The True Cost of Mergers and Acquisitions


“Statistics say that 70% of the time you acquire an asset, you’ve overpaid for it,” says John Williams, the CEO of Domtar Corporation. “After an acquisition, the asset’s performance starts declining. The people tell you, ‘We’re underinvested.’ So, off you go, trying to put another billion dollars or two in the hopes it will solve the performance problem you’ve just purchased for a billion dollars. This happens every single day in the industry.”

We agree wholeheartedly with this observation.  In our twenty-five years of being in trenches side-by-side with our clients’ teams, we find that the vast majority of the time teams underestimate the total capex costs required when they make a new acquisition.

Worse still, some companies don’t even attempt to account for future capex needs. They go solely on the site’s EBITDA multiples—another one of those irrelevant measures. Too many times, we have seen firsthand the dire results from this line of thinking. EBITDA multiples don’t take into account capex needs at all. This is like buying a car for its market price and completely ignoring the fact it needs a new engine. If that weren’t cause for concern enough, EBITDA multiples tend to overvalue older assets and undervalue newer ones; since it’s usually older mills for sale, you can imagine the result.

Most of all, leadership views a potential M&A through an analytical lens, asking the black-or-white question: “Is this a good buy?” In our work with clients, we have proven that it is impossible to gauge whether a strategic decision is good or bad in isolation. It’s only through a systems-thinking lens that an individual site’s true contribution to the portfolio be discovered.

The question is, “How good can our company’s accumulated discounted cash flow possibly be without the acquisition vs. how good can our company’s accumulated discounted cash flow possibly be with the acquisition?” The answer to that question will not be the discounted cash flow from the acquisition target. The exception would be whether the acquisition target is a completely separate business from what you have today—but why would you buy such a business?
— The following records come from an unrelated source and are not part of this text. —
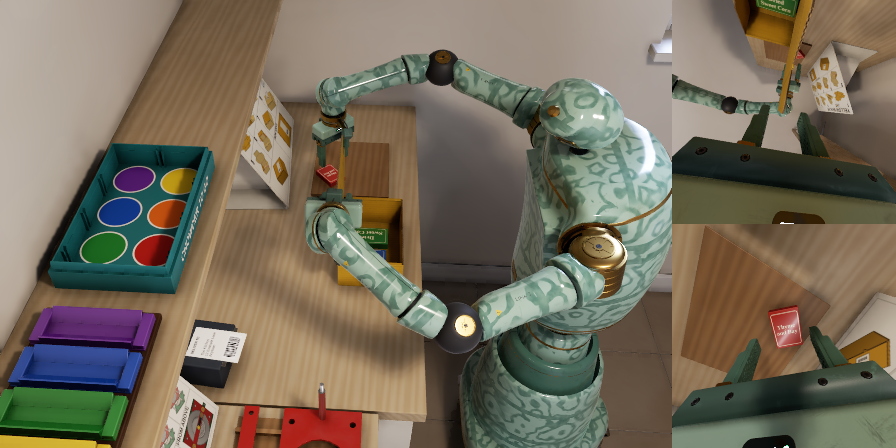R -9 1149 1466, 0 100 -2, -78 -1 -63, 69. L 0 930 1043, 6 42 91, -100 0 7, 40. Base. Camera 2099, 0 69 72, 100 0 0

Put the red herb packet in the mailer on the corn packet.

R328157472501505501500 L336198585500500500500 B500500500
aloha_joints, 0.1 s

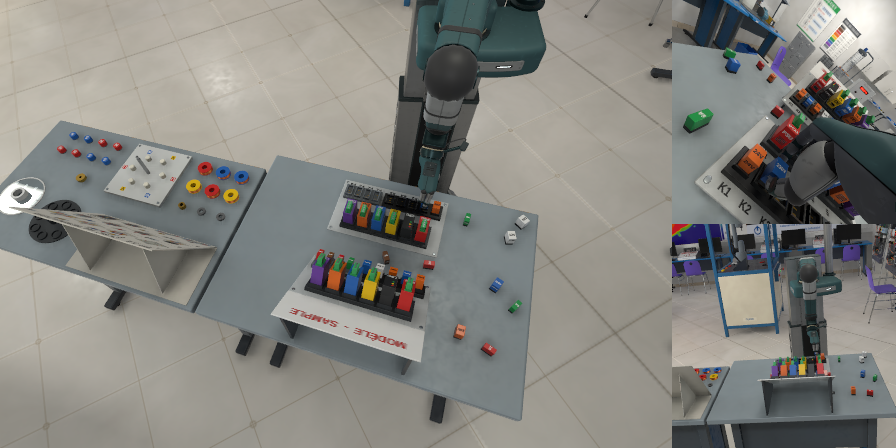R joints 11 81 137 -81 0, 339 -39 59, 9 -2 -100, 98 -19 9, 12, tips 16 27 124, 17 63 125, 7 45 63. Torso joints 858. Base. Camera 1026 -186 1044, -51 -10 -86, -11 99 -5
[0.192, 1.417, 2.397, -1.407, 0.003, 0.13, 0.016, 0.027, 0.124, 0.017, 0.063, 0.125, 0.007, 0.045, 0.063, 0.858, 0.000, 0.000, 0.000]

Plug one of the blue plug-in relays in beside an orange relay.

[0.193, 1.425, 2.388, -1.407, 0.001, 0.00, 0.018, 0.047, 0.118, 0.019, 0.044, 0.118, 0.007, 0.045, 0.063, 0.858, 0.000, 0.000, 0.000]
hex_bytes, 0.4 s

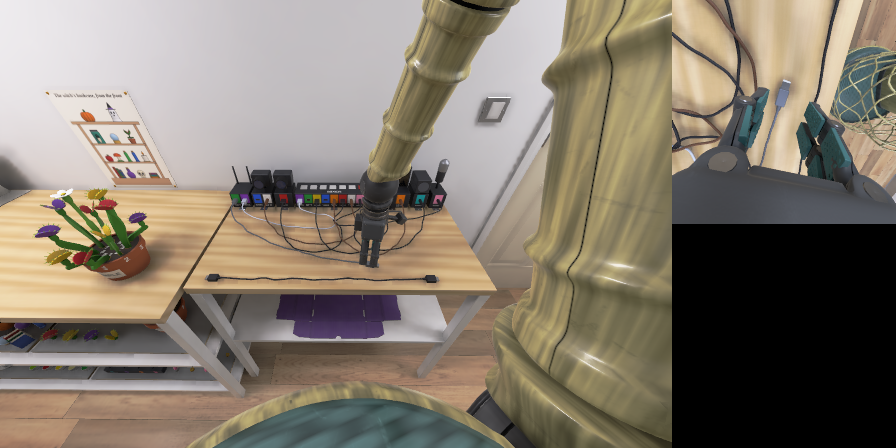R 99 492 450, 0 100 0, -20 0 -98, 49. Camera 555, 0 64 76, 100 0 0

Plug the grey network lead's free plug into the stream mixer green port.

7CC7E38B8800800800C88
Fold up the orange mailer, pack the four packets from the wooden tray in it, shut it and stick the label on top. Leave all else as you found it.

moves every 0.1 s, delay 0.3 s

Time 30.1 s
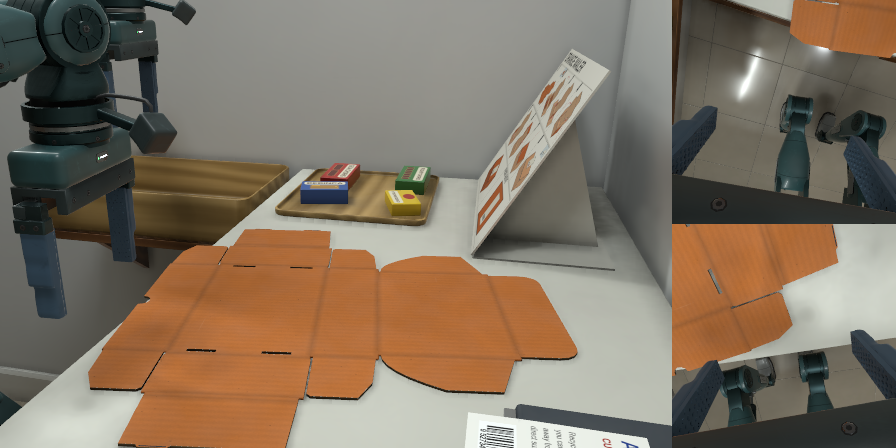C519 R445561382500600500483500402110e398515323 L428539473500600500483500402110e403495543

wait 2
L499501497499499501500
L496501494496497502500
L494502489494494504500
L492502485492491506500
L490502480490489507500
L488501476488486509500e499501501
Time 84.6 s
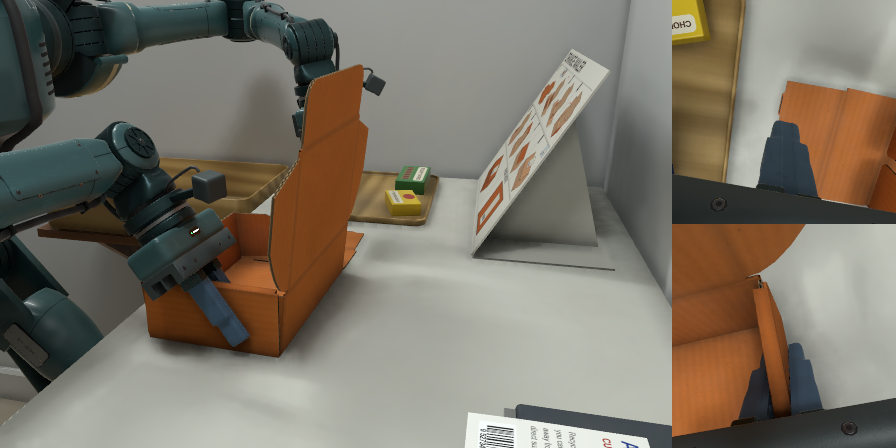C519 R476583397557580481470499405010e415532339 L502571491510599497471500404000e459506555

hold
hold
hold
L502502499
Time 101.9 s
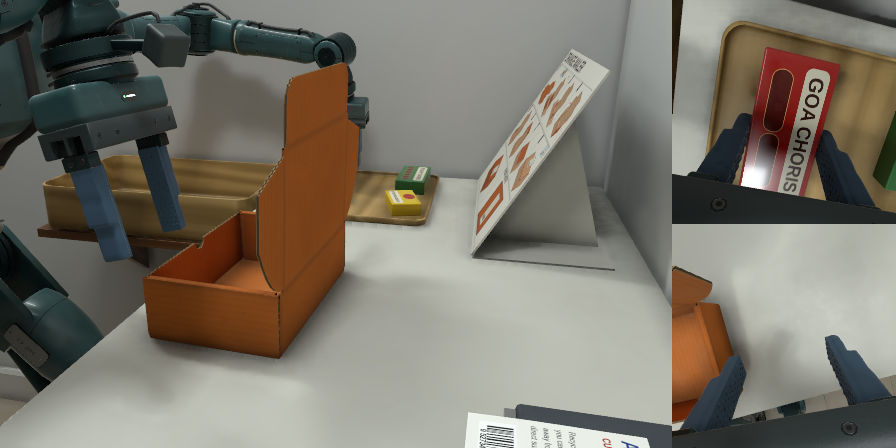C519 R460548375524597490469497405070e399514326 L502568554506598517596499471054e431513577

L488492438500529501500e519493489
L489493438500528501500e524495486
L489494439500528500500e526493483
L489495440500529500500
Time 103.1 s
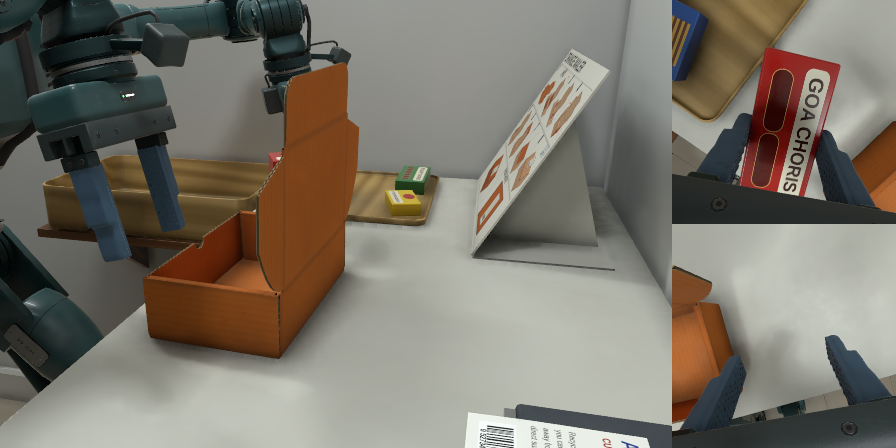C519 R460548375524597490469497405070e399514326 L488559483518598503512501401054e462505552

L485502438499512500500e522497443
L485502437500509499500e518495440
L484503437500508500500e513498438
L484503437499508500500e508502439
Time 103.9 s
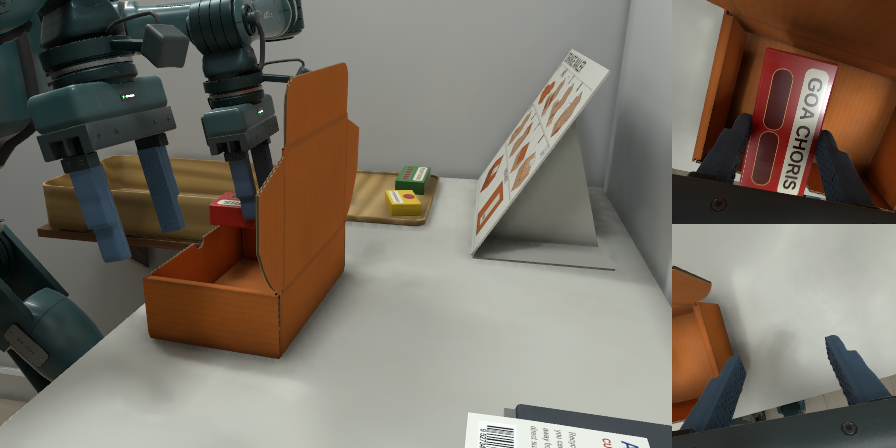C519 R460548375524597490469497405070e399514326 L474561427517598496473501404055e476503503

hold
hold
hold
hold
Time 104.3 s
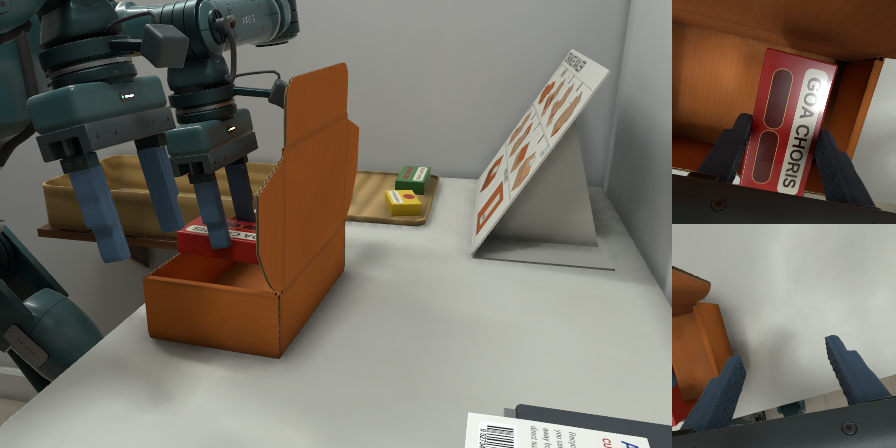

The average success of acquisitions can be debated, and different companies have very different track records of succeeding in their acquisition strategies. There is abundant literature on rationale for acquisitions and the potential risks from an intention point of view. There are, however, a few common pitfalls that are rarely debated or understood at all.

Underestimating future capex needs comes from underestimating the replacement costs of new assets by focusing too much on the last few years of capex levels, depreciation, and book value. The last few years’ capex levels rarely give any real indication of the true capex needs going forward to keep assets running. The sellers often “dress the bride” or “put lipstick on the pig” by underinvesting. Also, depreciation levels give no information regarding future investment needs. In fact, the correlation may even be negative. Low depreciation levels often indicate aging assets and large near- term reinvestment and/or consolidation needs. Then there are buyers who sometimes believe that the capital expenditures required do not matter since the capexes that will be made will have a positive NPV. Since the capex will “carry itself,” they don’t believe they need to include those in acquisition analysis at all. This is a terribly costly misunderstanding.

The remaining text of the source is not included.